I did have an enjoyable time walking through the shopping district although a shopping mall is a shopping mall pretty much the world over. I went into a “computer mall” that in another life would have been like heaven – if you like to assemble computers out of their constituent parts, you are in a great place, but that is not me anymore.
I went by the Pat Pong night market and I had a hard time imagining that I wanted anything. Aside from the fact that essentially none of the clothes fit me, the feeling of impending rip-off is just to overwhelming to ignore. I left without buying a thing.
Perhaps surprisingly, I didn’t go to any of the “shows” in Pat Pong either. I am not sure if it was just that I was turned off with the whole place but the men with their little lists of physically improbable acts and the ever present sex-tourist farangs with their tiny little Thai “girlfriends” were a real turn off. I ignored them all and went back to Kao Shan (which seemed almost calm at this point) and had a few drinks with the other backpackers. The next day I headed for the Gili Islands.
All good things must end and so after the full moon party it was unfortunately time for our little group to head our seperate ways. Dan and Yara headed for Singapore, a bunch of the couples headed down to Kolanta for some relaxing (and no doubt romantic) time and I headed to Ko Samui to meet my college friend Beth and then head on to Bangkok.

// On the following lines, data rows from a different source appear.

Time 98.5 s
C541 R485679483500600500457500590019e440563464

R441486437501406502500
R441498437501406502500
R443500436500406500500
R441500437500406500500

Although I didn’t love Ko Samui physically after a place like Phangan, it was really fun to see Beth and her friends and hang out with some familiar faces. Time has an odd way of drawing people close. Beth and I were never that close in College but we rented a scooter and drove around the island (got lost really) and had a great day, heading for a buddhist temple (until we realized we were dressed too informally to go in) checking out the beach and generally just chatting the whole way. I got a flat tire on my bike (for the second time!) and was once again impressed with how entrepenurial and helpful the Thai people can be. 150 Baht ($5) and about 20 min and I was on my way, good as new. Yara had said that a similiar incident in Zimbabwe would have taken a week to fix and I can believe it.
I spoke a little before I left about what the perfect Zen day would be. Here is the rough schedule, amended for the experience of actually living it:
- 10 am wake up
- 10-12 lie in bed, read in the hammock, take a walk through the totally quiet town
- 12-1 eat “breakfast”
- 1-3 Yoga class. Amazing
- 3-5 Hang out on the beach. Chat with people. More reading. Thai Rummy.
- 5-6:30 Thai massage $7 for an amazing hour.
- 6:30 – 8:00 nap
- 8:00 – 10:00 food and hang out with friends.
- 10:00 – 2:00 or later: party.
Some days we would take the centre out of the day (even the yoga class!) to “do something” like drive up to a remote beach or try to go sailing. (Unsuccessfully as it turned out – low water levels this time of year make sailing difficult.)
If you get the opportunity to live a week or longer like this, I highly recommend it, especially if you can have the psychological feeling of letting it go on as long as you want, rather than having the end of a vacation looming before you.